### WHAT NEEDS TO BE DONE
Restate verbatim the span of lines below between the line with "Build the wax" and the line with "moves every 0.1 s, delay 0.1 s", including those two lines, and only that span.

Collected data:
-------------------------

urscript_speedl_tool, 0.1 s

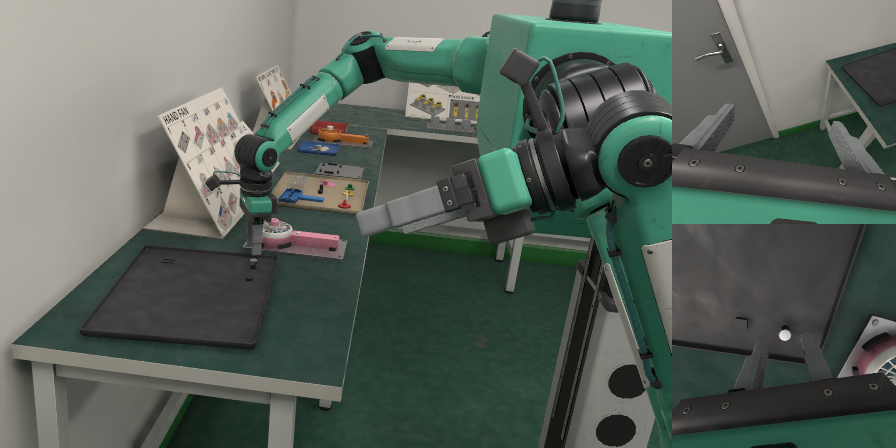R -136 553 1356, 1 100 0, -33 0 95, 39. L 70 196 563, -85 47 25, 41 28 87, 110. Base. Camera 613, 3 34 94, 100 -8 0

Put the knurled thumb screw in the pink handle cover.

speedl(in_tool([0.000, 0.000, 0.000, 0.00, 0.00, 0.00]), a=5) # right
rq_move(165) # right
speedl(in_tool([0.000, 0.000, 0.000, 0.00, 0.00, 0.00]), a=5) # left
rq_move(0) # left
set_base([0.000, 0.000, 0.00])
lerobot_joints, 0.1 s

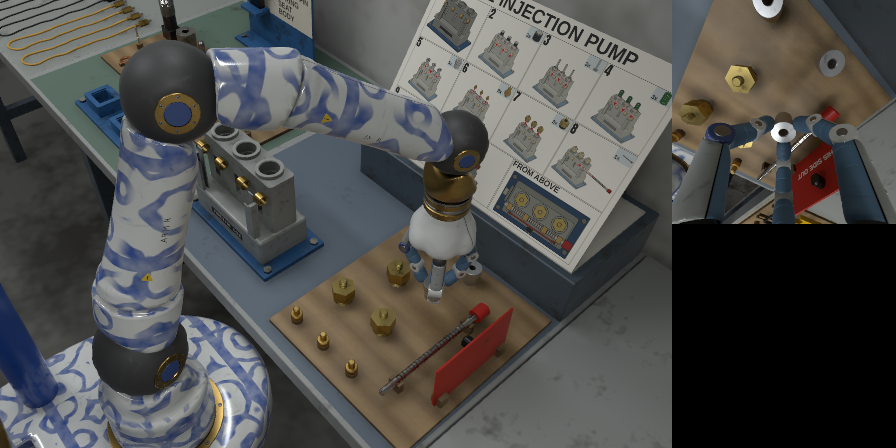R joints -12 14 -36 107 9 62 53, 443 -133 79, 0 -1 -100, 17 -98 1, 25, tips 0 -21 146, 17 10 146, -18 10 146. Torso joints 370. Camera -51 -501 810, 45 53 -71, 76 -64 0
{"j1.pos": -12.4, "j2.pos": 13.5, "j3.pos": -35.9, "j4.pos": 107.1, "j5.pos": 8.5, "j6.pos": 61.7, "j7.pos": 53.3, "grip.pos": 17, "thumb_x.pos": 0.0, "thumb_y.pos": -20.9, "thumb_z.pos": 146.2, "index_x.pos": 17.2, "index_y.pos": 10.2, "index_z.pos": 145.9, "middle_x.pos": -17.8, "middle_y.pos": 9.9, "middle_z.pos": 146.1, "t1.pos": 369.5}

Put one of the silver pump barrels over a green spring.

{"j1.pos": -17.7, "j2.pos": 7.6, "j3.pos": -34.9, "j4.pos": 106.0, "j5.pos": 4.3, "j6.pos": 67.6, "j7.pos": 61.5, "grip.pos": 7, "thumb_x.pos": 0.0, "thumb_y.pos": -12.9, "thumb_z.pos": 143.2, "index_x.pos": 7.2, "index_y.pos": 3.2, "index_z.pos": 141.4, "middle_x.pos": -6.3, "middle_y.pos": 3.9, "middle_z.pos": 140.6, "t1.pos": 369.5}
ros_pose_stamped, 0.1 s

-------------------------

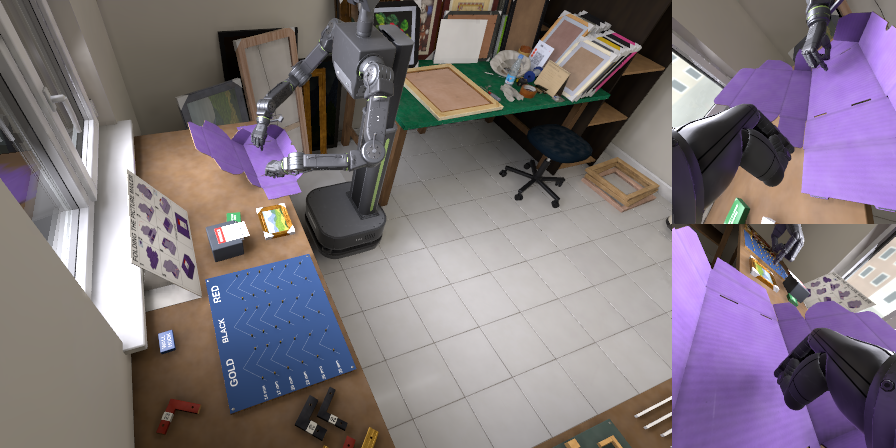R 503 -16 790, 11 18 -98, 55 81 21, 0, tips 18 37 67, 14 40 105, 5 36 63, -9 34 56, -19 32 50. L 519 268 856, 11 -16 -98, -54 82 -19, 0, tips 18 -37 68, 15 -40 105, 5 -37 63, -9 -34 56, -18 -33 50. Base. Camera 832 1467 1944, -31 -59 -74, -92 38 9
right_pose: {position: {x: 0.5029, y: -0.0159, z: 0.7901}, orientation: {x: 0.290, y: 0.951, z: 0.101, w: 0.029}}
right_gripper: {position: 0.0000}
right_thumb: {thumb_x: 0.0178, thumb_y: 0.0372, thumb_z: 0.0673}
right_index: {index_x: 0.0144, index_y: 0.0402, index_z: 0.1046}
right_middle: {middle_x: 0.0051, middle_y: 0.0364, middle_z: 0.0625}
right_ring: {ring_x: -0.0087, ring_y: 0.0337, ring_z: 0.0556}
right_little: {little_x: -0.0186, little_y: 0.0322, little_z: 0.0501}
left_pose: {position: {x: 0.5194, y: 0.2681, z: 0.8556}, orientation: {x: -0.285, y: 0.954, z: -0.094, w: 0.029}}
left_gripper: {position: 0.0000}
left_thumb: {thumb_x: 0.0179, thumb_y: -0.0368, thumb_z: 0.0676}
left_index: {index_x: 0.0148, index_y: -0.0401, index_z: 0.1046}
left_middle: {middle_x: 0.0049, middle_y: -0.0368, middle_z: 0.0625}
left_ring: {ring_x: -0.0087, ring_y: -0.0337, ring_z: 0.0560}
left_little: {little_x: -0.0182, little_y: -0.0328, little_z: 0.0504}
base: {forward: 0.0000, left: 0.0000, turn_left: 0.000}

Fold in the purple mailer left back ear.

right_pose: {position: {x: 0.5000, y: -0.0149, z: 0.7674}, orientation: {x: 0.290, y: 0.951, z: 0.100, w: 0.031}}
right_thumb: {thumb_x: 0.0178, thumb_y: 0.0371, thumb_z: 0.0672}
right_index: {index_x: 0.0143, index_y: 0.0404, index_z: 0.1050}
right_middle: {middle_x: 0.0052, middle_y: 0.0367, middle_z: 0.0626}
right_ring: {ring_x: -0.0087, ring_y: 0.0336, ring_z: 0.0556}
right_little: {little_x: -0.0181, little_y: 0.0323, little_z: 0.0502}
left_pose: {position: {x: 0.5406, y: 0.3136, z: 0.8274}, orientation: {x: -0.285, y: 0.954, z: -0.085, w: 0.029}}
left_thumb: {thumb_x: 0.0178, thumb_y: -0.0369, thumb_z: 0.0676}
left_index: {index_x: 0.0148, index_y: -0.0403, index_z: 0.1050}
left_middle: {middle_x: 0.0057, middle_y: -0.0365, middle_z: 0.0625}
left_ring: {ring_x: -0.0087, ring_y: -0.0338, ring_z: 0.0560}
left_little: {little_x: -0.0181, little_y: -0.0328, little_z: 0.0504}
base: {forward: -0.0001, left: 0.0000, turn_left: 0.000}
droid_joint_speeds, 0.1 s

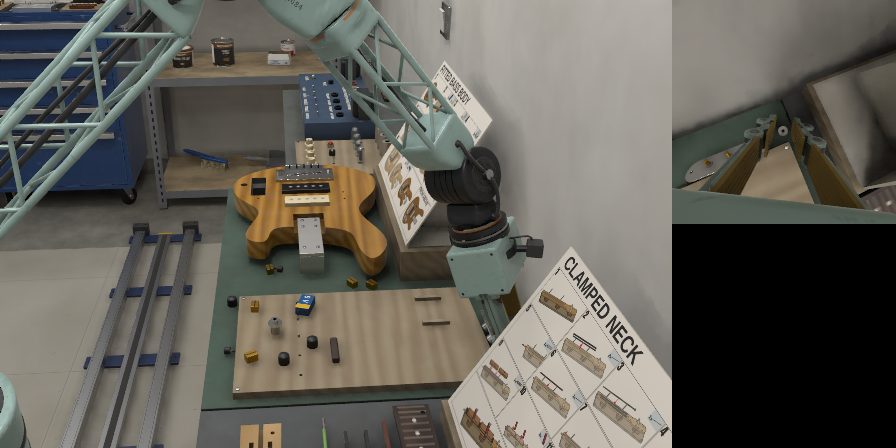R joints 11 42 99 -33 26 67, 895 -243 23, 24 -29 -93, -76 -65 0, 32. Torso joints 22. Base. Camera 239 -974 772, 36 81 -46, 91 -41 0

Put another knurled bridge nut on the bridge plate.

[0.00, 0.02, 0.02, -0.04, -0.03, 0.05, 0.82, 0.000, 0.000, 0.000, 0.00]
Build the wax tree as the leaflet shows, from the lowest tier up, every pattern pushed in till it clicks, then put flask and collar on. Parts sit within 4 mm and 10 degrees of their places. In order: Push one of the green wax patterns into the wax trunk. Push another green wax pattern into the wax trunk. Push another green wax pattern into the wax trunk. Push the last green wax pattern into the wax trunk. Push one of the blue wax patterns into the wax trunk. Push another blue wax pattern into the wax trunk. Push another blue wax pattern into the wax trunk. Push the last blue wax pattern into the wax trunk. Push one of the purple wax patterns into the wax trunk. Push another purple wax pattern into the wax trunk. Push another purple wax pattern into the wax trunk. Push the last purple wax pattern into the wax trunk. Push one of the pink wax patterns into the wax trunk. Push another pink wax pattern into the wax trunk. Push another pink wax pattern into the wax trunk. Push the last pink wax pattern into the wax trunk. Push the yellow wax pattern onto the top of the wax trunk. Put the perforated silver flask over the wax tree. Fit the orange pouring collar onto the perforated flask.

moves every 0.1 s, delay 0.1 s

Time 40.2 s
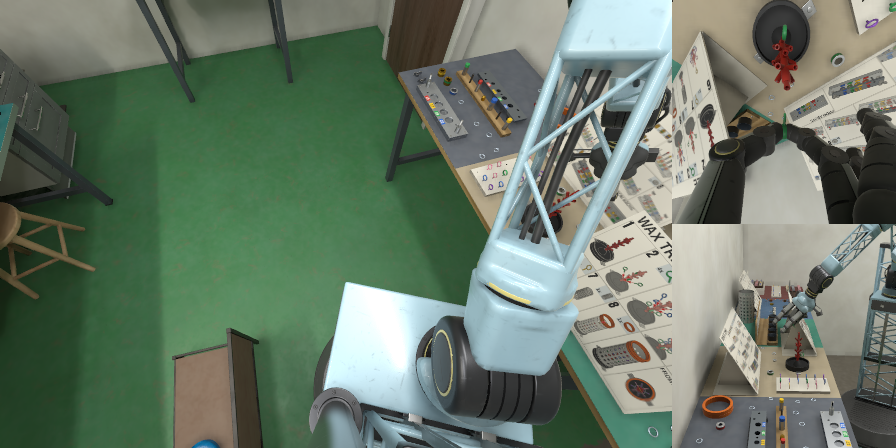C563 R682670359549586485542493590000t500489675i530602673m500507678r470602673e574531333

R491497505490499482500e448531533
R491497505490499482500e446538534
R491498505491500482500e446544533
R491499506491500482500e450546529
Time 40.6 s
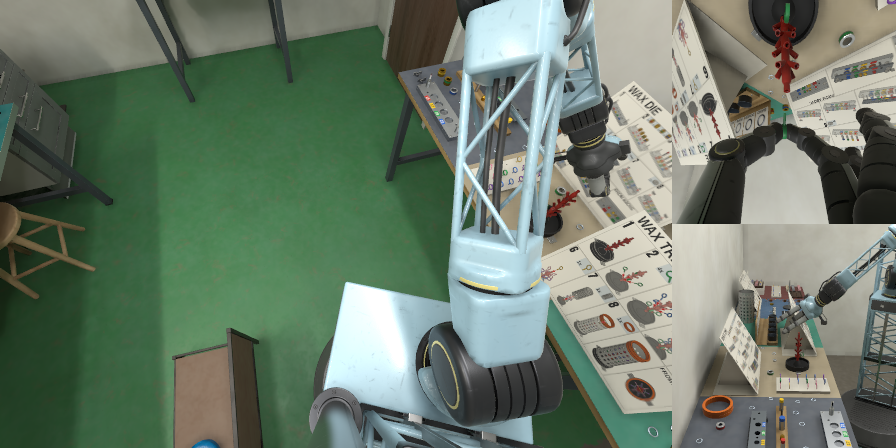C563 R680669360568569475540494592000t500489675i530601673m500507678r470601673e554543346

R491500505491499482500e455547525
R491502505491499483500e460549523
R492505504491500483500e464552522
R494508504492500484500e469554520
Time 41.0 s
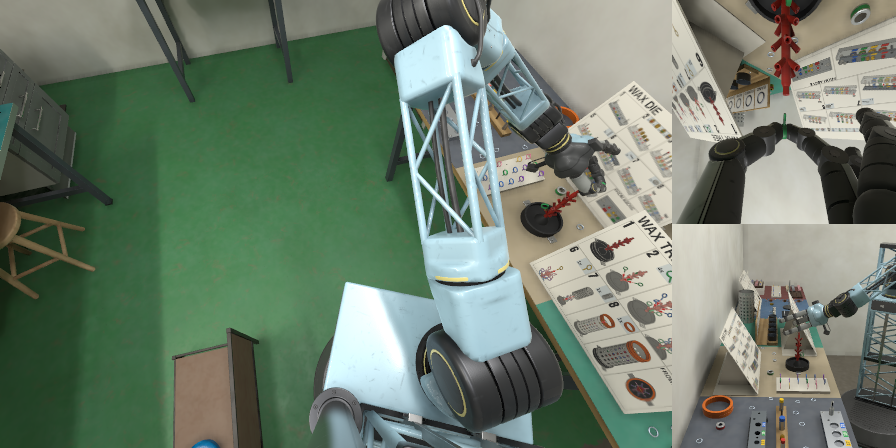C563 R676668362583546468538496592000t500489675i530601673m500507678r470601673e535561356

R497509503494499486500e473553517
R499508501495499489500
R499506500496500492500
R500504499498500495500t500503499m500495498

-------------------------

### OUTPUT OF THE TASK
Build the wax tree as the leaflet shows, from the lowest tier up, every pattern pushed in till it clicks, then put flask and collar on. Parts sit within 4 mm and 10 degrees of their places. In order: Push one of the green wax patterns into the wax trunk. Push another green wax pattern into the wax trunk. Push another green wax pattern into the wax trunk. Push the last green wax pattern into the wax trunk. Push one of the blue wax patterns into the wax trunk. Push another blue wax pattern into the wax trunk. Push another blue wax pattern into the wax trunk. Push the last blue wax pattern into the wax trunk. Push one of the purple wax patterns into the wax trunk. Push another purple wax pattern into the wax trunk. Push another purple wax pattern into the wax trunk. Push the last purple wax pattern into the wax trunk. Push one of the pink wax patterns into the wax trunk. Push another pink wax pattern into the wax trunk. Push another pink wax pattern into the wax trunk. Push the last pink wax pattern into the wax trunk. Push the yellow wax pattern onto the top of the wax trunk. Put the perforated silver flask over the wax tree. Fit the orange pouring collar onto the perforated flask.

moves every 0.1 s, delay 0.1 s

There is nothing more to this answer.